For the yogurt sauce:
1 cup plain yogurt
1 small cucumber, peeled and finely chopped
1 tablespoon minced fresh mint
1 tsp lemon zest
1 teaspoon kosher salt

For the pita
8 - 10 already cooked lamb meatballs (see above!)
2 pita breads
Roasted garlic hummus (I like King Harvest brand)
1 Roma tomato, sliced
2 leaves romaine or butter lettuce, chopped
crumbled feta cheese
1. Make the yogurt sauce and let it hang out for a while to get extra delicious. Place the yogurt in a medium bowl. Stir in the cucumber, herb, lemon zest, and salt. Cover and refrigerate until ready to use. (This yogurt sauce recipe makes a bit more than you will likely use at one time so chop it in half or use it for something else! dip, salad dressing, another gyro-type thing, etc.)

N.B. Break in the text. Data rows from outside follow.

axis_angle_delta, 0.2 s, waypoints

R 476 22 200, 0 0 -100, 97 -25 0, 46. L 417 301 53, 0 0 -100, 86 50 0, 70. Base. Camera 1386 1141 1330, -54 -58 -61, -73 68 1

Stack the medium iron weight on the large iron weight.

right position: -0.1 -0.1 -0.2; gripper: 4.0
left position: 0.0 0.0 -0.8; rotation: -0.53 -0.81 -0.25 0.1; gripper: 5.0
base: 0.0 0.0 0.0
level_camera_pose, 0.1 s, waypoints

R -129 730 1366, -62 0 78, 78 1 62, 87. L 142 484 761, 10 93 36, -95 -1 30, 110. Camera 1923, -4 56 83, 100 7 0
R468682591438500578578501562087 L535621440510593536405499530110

2. Preheat oven to 400 degrees. Chop your sweet potato into small bite sized chunks. Snap off the hard ends of the asparagus. Toss them all with olive oil, salt and pepper, and a bit of paprika. Roast in the oven until both are softened perfectly, about 15 minutes, tossing them around once or twice if you think of it. 

3. While the veggies are in the oven, warm up your meatballs. You can either toss them onto the sheet pan with the veggies or toss them into a skillet on the stove on medium heat. You just want to warm them up to 165 internal temp.

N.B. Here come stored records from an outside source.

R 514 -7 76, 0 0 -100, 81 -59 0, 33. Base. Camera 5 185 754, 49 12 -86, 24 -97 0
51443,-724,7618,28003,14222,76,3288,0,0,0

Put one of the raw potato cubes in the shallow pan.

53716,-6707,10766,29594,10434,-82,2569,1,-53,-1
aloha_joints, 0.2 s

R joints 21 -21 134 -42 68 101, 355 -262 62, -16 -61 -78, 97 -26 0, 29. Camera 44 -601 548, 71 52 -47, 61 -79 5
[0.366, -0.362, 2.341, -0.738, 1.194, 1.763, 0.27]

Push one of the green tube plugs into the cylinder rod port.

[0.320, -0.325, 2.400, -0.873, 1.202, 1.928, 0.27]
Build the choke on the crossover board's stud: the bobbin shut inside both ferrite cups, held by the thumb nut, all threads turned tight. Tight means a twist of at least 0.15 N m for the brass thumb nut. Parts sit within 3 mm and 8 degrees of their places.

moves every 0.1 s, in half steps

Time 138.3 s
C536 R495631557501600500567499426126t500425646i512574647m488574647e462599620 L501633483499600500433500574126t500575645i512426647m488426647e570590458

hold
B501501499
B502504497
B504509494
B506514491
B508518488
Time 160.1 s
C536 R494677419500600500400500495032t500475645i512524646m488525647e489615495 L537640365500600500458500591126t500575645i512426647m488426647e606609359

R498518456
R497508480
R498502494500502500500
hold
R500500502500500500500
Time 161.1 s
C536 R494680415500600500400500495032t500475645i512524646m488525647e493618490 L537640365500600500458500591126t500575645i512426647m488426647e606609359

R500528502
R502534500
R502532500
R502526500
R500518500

3. When your veggies are cooked, remove them from the oven and throw your pitas into the still warm oven to soften them and warm them up.  

4. Spread 2 Tbsp of hummus on each warm pita. add the lettuce and tomato slices.  Place on your warmed meatballs and sprinkle with feta cheese.  Put some of the veggies on the side with a big dollop of cucumber yogurt sauce and gobble it up! I put some of the sauce on my meatballs too because it was just so delicious!